What are your achievements so far?
Just the idea of being able to move from Wilfrid Laurier where I was very comfortable, to Trent, and still be successful, and that my skills were transferable and are successful elsewhere.
But the biggest highlight in my professional career so far had been presenting at a conference at UFT last year, worked with colleagues both from Wilfrid Laurier and University of Ontario Institute of Technology (UOIT). It was a great learning experience because it was the first time I had ever presented for a national conference.
What are you most passionate about?
When it comes to work, I am really passionate about helping students become engaged in their university experience. I was lucky enough that as a student I had staff members become mentors for me, and want give that experience to other students as well.
When it comes to passion outside of work, I am in the process of learning to cook more often, so I am passionate about cooking. I am really passionate about camping. I worked a lot through high school and university at a residential camp. I go back often just to support and help out.
But above all, I am just passionate about education; I am continually researching opportunities for my self to continue to educate myself, just ongoing learning for myself.
How do you feel about your position?
I love it. Every day is so busy in the best possible way. I feel that there is that constant reassurance that I am where I am supposed to be.
While it’s been a big learning curve, it’s been a great learning curve. Everybody has been helpful, people and the work that I am doing has just made the transition so wonderful for me.
The opportunities are endless. I think that LEC has been built on a really strong foundation so anything I am doing is enhancing what’s already there.
I think I have a really great opportunity to engage with upper year students in the college. I really want to work to get to know them and help them.
As a student I was really engaged with my career centre. They taught me how to network and to search for jobs after graduation, which has got me to where I am today.
And I want to be able to provide to work with the career centre here to provide those experiences for students so when they are leaving Trent, they know what their degree got them and what their co-curricular experiences got them and they feel confident. So I really want to focus on engaging with the upper year members of the college and really make them feel connected to the college. It is a big opportunity for me.

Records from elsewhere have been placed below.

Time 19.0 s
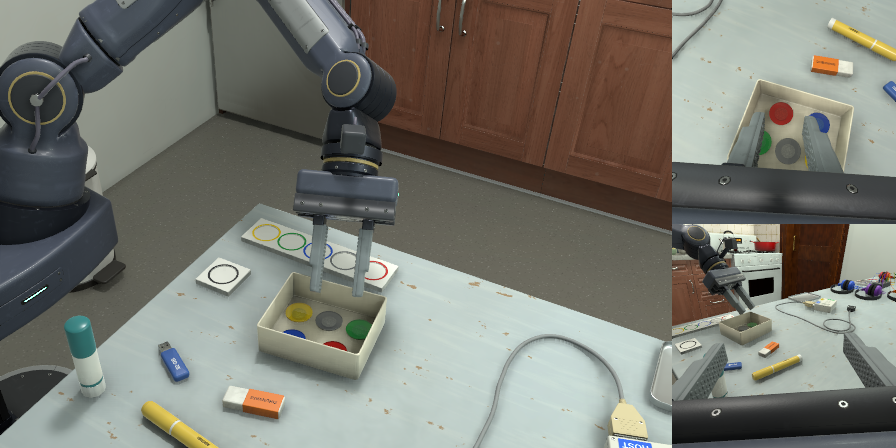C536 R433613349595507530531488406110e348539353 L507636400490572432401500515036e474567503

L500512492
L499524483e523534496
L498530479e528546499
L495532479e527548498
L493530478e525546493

I want to spin the challenges into an opportunity as well. There is always going to be opportunity for me to continually learn about LEC.
The history of LEC is so rich and diverse that I am learning new things about the history everyday. The more you know, the more you realize that you don’t know, so you continue to learn.
What is LEC to you?
I consider LEC to be a place of personal expression and exploration, so opportunity to engage in things like art, music library that we have here, and explore artistically.
Our expression, live and learn community, plays a lot to that. Engaging with the community is a huge part of who we are. Civic engagement is what you will see.
What is your motivation both, in your general life and profession?
I motivate myself! I have high expectations for myself. When I am at work, seeing the students around me often motivates me, but I would still say that I motivate myself, I am a very independent person.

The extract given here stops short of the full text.